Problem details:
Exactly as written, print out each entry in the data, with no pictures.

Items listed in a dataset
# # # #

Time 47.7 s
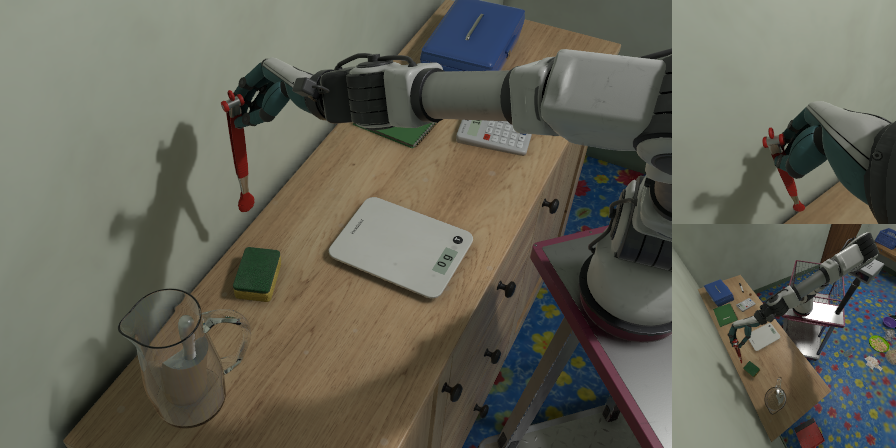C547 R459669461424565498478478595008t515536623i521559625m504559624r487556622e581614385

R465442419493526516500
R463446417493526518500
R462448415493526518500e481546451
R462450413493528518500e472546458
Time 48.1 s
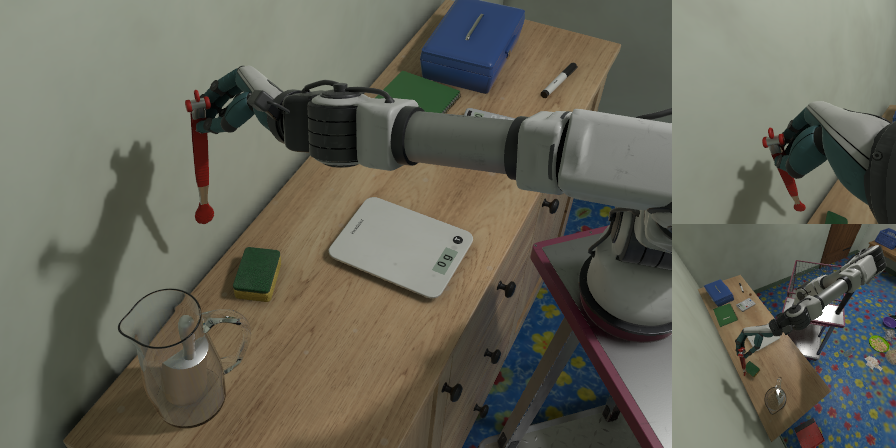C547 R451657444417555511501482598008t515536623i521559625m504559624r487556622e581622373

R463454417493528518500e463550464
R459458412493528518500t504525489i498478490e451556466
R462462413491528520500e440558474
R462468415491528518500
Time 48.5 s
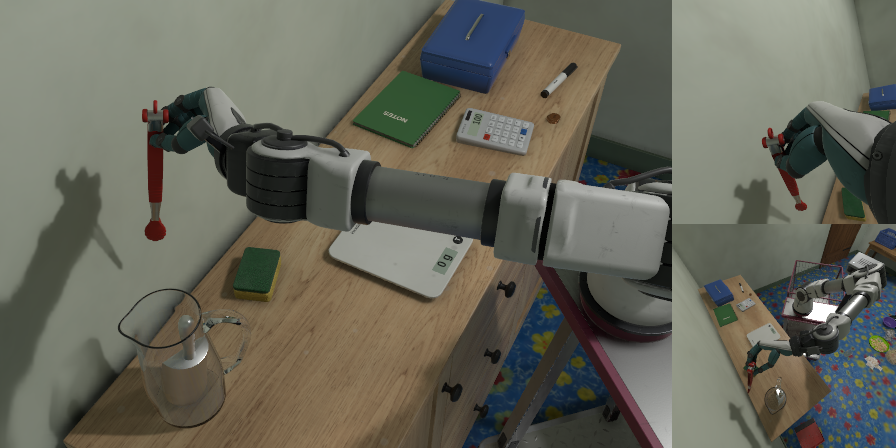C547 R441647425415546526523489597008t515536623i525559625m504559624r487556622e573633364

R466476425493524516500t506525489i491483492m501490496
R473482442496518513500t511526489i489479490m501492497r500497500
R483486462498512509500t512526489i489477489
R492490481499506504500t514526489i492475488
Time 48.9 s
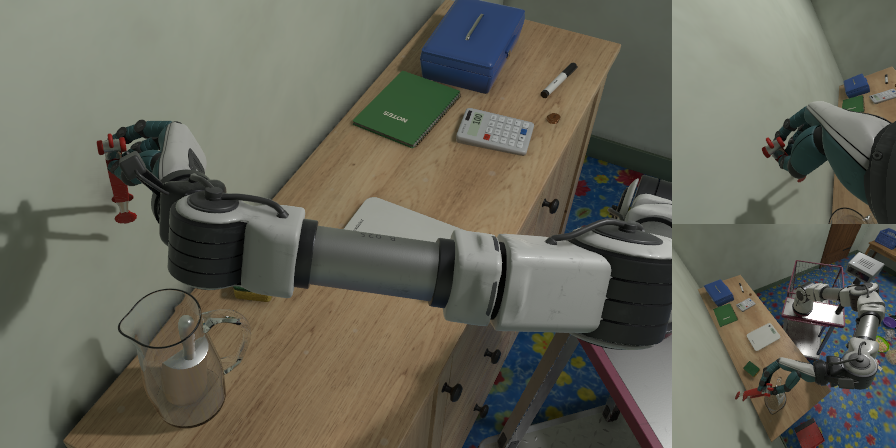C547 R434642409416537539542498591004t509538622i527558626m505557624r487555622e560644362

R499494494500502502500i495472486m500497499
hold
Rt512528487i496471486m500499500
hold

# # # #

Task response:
Time 47.7 s
C547 R459669461424565498478478595008t515536623i521559625m504559624r487556622e581614385

R465442419493526516500
R463446417493526518500
R462448415493526518500e481546451
R462450413493528518500e472546458
Time 48.1 s
C547 R451657444417555511501482598008t515536623i521559625m504559624r487556622e581622373

R463454417493528518500e463550464
R459458412493528518500t504525489i498478490e451556466
R462462413491528520500e440558474
R462468415491528518500
Time 48.5 s
C547 R441647425415546526523489597008t515536623i525559625m504559624r487556622e573633364

R466476425493524516500t506525489i491483492m501490496
R473482442496518513500t511526489i489479490m501492497r500497500
R483486462498512509500t512526489i489477489
R492490481499506504500t514526489i492475488
Time 48.9 s
C547 R434642409416537539542498591004t509538622i527558626m505557624r487555622e560644362

R499494494500502502500i495472486m500497499
hold
Rt512528487i496471486m500499500
hold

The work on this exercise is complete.